Note that there is a significant overlap in techniques between debugging (locating and removing errors from a software module during development), tracing (solving integration problems), operational test and error messaging.
Testing a large and/or complex system is not trivial at all, however it is essential to deliver and maintain a good product.
As can be seen from Testing, it is impossible to exhaustively test any non-trivial system. This is already true for fairly simple units.
Commonly programs are considered as black boxes, that is, only testable on their external interfaces according to (functional) specification.
To avoid the black box, effort has to be spent to display the inner workings, intermediate results and internal states in the program so parts can be tested separately.

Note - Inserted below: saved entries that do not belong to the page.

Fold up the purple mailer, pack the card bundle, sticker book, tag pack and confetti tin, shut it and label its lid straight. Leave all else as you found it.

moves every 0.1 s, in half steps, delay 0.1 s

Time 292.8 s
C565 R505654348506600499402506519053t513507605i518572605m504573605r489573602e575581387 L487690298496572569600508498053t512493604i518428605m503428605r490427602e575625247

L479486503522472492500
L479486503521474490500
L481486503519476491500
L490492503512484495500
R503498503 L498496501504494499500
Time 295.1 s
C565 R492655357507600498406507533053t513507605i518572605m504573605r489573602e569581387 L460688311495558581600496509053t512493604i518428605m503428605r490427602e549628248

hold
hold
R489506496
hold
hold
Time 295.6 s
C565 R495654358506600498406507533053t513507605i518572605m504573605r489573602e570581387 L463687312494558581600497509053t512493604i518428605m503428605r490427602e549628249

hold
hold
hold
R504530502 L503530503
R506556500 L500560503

Also it must be possible to modify or set intermediate results in the program, so one can test the subsequent parts the program.
Most development platforms provide simple facilities to do just that: debuggers. Commonly there is even support for high-level languages. But such a tool has several major drawbacks:
Which makes a debugger at most suitable for Unit testing, but not for any other test in a large system (such as an Integration test). Of course, a debugger is usefull to locate a problem.

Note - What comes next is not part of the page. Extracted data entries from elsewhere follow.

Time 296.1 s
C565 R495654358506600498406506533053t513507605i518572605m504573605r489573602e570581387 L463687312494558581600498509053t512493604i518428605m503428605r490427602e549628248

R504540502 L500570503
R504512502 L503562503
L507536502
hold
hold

Tracing generates huge amounts of data which has to be checked (manually ?). Tracing in (semi)continuous operating systems is a good way to fill your disks, but not useful for anything else. So conventional tracing is hardly a test method (i.e. to verify the correctness), but more a debugging method (to locate the problem). But tracing can be usefull when applied very selectively and restrictively.
What about operational tests, i.e. when the system is in operation for some time and there are some problems; do you expect operators to use development tools on your software ? Will you provide the source code to them ? Not likely !
Consider the applicable Tests during a system's life cycle.
Obviously all these tests must be developed for your specific system, so why not do that early in the development, so you can profit from them during the development.
This will also provide a good indication of the required effort for development (planning).
The system to be developed will be tested to assure conformance to the specification. As it is impossible to fully test any complex system, some errors will remain. As some errors will remain, one is forced to use operational measures to handle these errors in order to obtain the desired reliability in operational systems. Also, there are problems where the system was not designed for, in general out-of-spec conditions (e.g. exceptional operational conditions, hardware errors, input errors, overload). The distinction between consequences of development errors and consequences of operational problems should be considered academic: the means for detecting and handling such problem conditions overlap (main difference: during development one may stop the system to locate the error, but during the operational life this is undesirable and the system should continue as best as it can). The system must respond to such problems in an intelligent manner in order to survive.
So the system is not only subjected to tests during development, but also 'tested' during its operational life. Therefore a system should also contain tests and error handling (problem management) to assure satisfactory operation during its life time. Design for Survivability should make the system 'robust' or resilient.
There are many similarities for robust or resilient software with defensive programming; one may say that robust systems start with defensive programming, and that defensive programming is good programming carried to the extreme.
Robust software is supposed to keep running, even under 'adverse conditions'.
It depends on the purpose of the system what should be considered: inconsistent data must be taken into account, but maybe not (minor) hardware failures. Of course, when data or conditions are nonsense, a system can not be expected to carry out a good transaction. But a robust system should not crash; it should cancel the transaction, report the problem and continue.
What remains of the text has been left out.